A Matter of Choice

A Matter of Choice

Part I


“His lord said unto him, Well done, good and faithful servant; thou hast been faithful over a few things, I will make thee ruler over many things: enter thou into the joy of thy lord.”
Matthew 25:23

The term “Hobson’s Choice” crept into the English language in the late seventeenth century. Thomas Hobson was then a liveryman in Cambridge, England. And, according to his established policy, every customer who came to his stables to rent a horse was required to take the horse that stood nearest the door. The customer had no option. It was the horse nearest the door or no horse at all.

The “Parable of the Talents” in today’s text gives us a “Hobson’s Choice.” If we want to experience the abundant life that the Lord Jesus Christ offers us and if we want to grow into the uniquely beautiful person God created us to be, we must accept the Cross the Lord Jesus Christ offers us.

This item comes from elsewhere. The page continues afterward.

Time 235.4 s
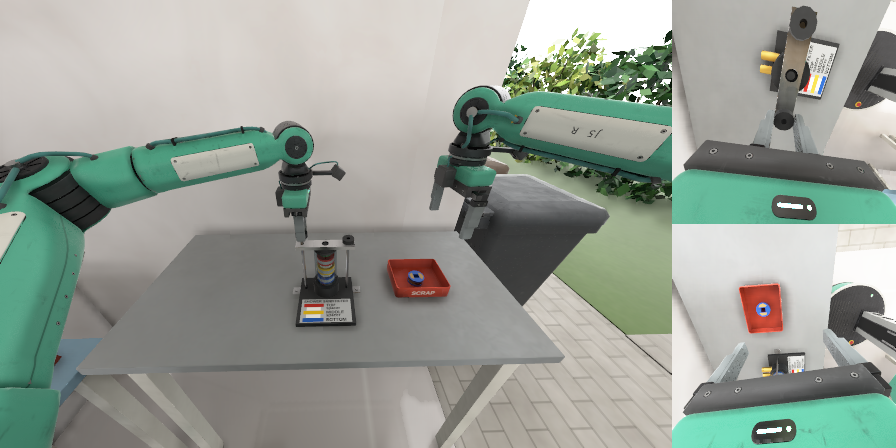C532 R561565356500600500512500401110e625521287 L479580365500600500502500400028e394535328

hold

It’s a “Hobson’s Choice” in that there is no alternative. If we want to enter into the joy of the Lord, we have no options. “And whosoever doth not bear his cross, and come after me, cannot be my disciple” (Luke 14:27).

In the matter of crosses, the Lord Jesus Christ deals with us individually. When you come to Him in search of the peace that the world cannot give (John 14:27) “that your joy may be full” (1 John 1:4), you will discover, “standing next to the door,” so to speak, the cross that has been fashioned for your life and no one else’s.

If you want to experience the abundant life that is available to you, then you must take up that cross. That means you must be willing to take your whole life–your individual and unique life–and invest it in the Lord’s service.

In today’s Lesson, the Lord Jesus Christ tells the story of a man who entrusts various sums of money to his servants before going on a journey. When he returns from his trip, he asks the servants to give an accounting of how they invested the money so that he can reward them according to their earnings.

The first servant invested all he had been given and so he was able to return double the amount of his master. The master says, “Well done, good and faithful servant; thou hast been faithful over a few things, I will make thee ruler over many things: enter thou into the joy of the lord.”

Part II

Matthew 25:23

If you are truly striving to serve God you must choose to develop a servant’s heart. I think, as a Christian, we all want to be faithful servants. Remember what our text says:
“Well done, good and faithful servant; thou hast been faithful over a few things, I will make thee ruler over many things: enter thou into the joy of the lord.”

How do we develop a servant’s heart? In Joshua 24:15 it is written:
“And if it seem evil unto you to serve the Lord, choose you this day whom ye will serve; whether the gods which your fathers served that were on the other side of the flood, or the gods of the Amorites, in whose land ye dwell: but as for me and my house, we will serve the Lord.”

But, we will not concentrate on Joshua in today’s Lesson because I would like to share with you a comparatively unknown servant of the Lord. Let’s look at 2 Chronicles 17:16:
“And next him was Amasiah the son of Zichri, who willingly offered himself unto the Lord, and with him two hundred thousand mighty men of valor.”

Why is one’s service that which often “makes” his/her reputation? What is there about the way we serve that opens up our hearts and allows others to look inside of us? Is “service” REALLY an important litmus test of one’s Christianity?

In 2 Chronicles 17:16 we are introduced to a man whose work has “made” him beloved and known by all who study the Scriptures. The context of our study is in discussing the reign of king Jehoshaphat of Judah, who was very religious (2 Chronicles 17:3,4).

The blemish in Jehoshaphat’s tenure as king was his continued fellowship with those brethren who had forsaken God’s commands (cf. 1 Kings 22).

He instituted a system of public instruction of the Law so that all would know, understand, and obey God’s commands. The King established courts of justice throughout Judah. During Jehoshaphat’s reign a vast army was maintained to defend the nation.

In Jehoshaphat’s army there was a soldier who was distinctive; he stood out. His name was “Amasiah.” This is the only time in Scripture that he is mentioned. We know nothing further concerning him, his family, or his future.

However he leaves a lasting memory of one who was willing to offer himself to the Lord’s service. We do not know what he did to be remembered with such a striking epitaph, but what a marvelous compliment!